Exercise guide
Seated Side Bend Stretch On A Chair
- Beginner
- Isolation
- Timed hold
- Waist
This seated stretch targets the obliques and latissimus dorsi to improve lateral spinal mobility and relieve tension in the side body. It is an excellent movement for desk-bound individuals to counteract the stiffness caused by prolonged sitting.
Reviewed by the Crucible team · Updated June 2026
Muscles worked
Setup
- Sit upright on a stable chair with your feet flat on the floor, hip-width apart.
- Engage your core and maintain a tall, neutral spine.
- Grip the side of the chair seat with your right hand for stability.
How to do it
- Inhale and reach your left arm straight up toward the ceiling, palm facing inward.
- Exhale as you lean your torso to the right, reaching your left arm over your head in a long arc.
- Hold the stretch for 20-30 seconds, breathing deeply into your left rib cage.
- Inhale to return to the center and repeat the sequence on the opposite side.
Form checklist
- Keep both sit bones firmly pressed into the chair throughout the movement.
- Ensure your shoulders remain stacked and do not rotate forward or backward.

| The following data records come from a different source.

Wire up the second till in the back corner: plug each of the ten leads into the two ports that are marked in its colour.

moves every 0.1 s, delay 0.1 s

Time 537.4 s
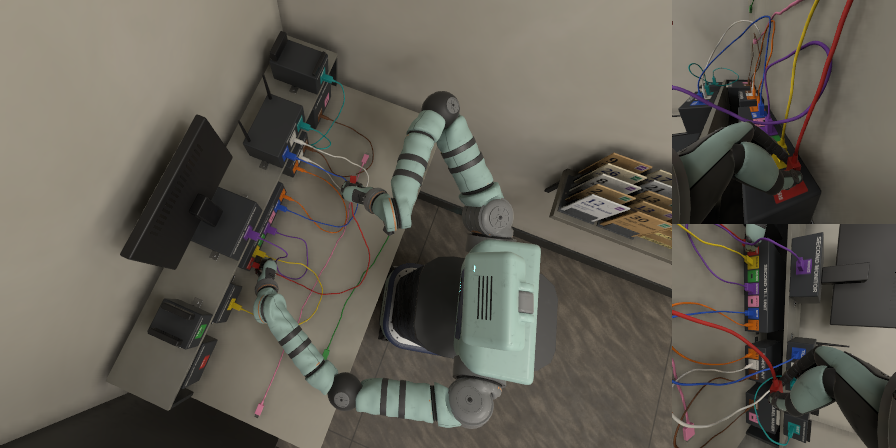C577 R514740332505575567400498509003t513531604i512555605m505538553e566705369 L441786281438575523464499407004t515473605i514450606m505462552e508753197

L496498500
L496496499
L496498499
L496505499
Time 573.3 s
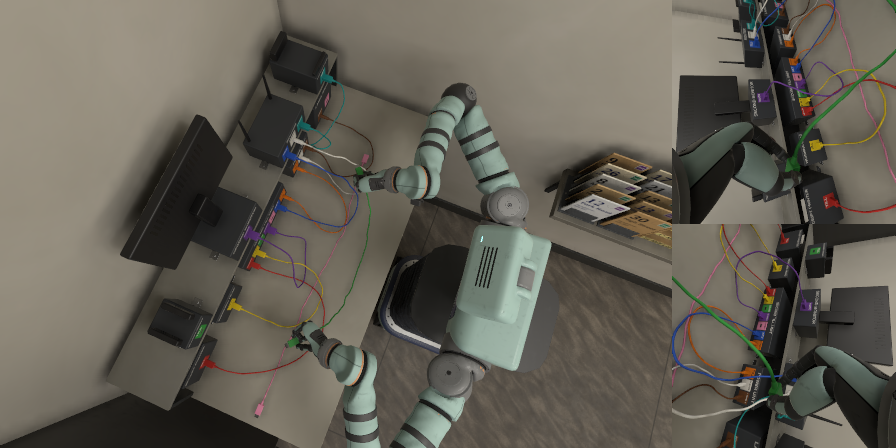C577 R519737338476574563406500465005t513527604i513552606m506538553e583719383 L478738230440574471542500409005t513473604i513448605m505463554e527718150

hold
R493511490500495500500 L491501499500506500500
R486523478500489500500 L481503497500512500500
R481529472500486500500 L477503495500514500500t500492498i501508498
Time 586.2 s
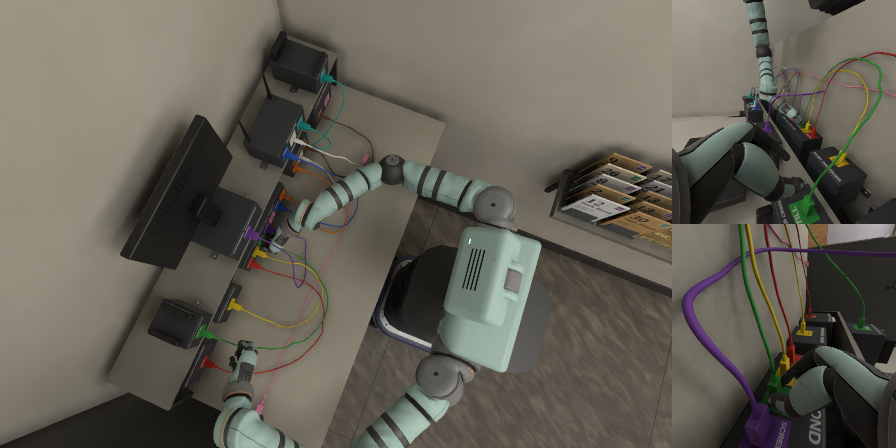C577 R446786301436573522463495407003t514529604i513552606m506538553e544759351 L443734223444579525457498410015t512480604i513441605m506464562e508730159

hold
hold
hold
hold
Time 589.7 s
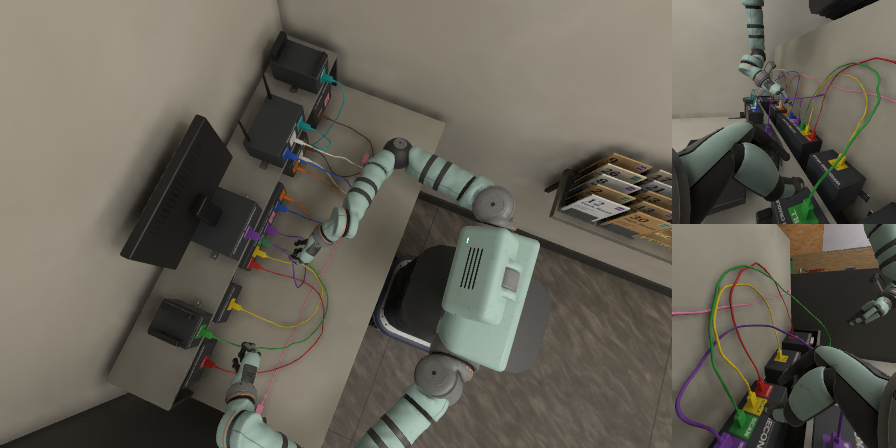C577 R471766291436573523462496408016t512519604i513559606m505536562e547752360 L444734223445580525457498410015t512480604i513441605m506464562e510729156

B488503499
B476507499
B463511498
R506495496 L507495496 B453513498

- Keep your neck neutral by looking straight ahead or slightly up toward your raised arm.
- Avoid shrugging the reaching shoulder toward your ear.
Pro tips
- Focus on 'reaching up' before 'reaching over' to maximize the space between your ribs and pelvis.
- Use your breath to expand the intercostal muscles by inhaling deeply into the side being stretched.
Make it harder
- Hold a light dumbbell in the reaching hand to add a gentle weighted pull to the stretch.
- Cross the leg of the side being stretched over the opposite knee to increase the stretch through the lateral hip.
Frequently asked
- What muscles does the seated side bend stretch on a chair work?
- The seated side bend stretch on a chair primarily targets the lats and obliques, and also works the erector spinae as secondary muscles.
- What equipment do you need for the seated side bend stretch on a chair?
- The seated side bend stretch on a chair requires no equipment — just your body weight.
- Is the seated side bend stretch on a chair good for beginners?
- Yes. The seated side bend stretch on a chair is a beginner-friendly movement and a strong foundation to build on.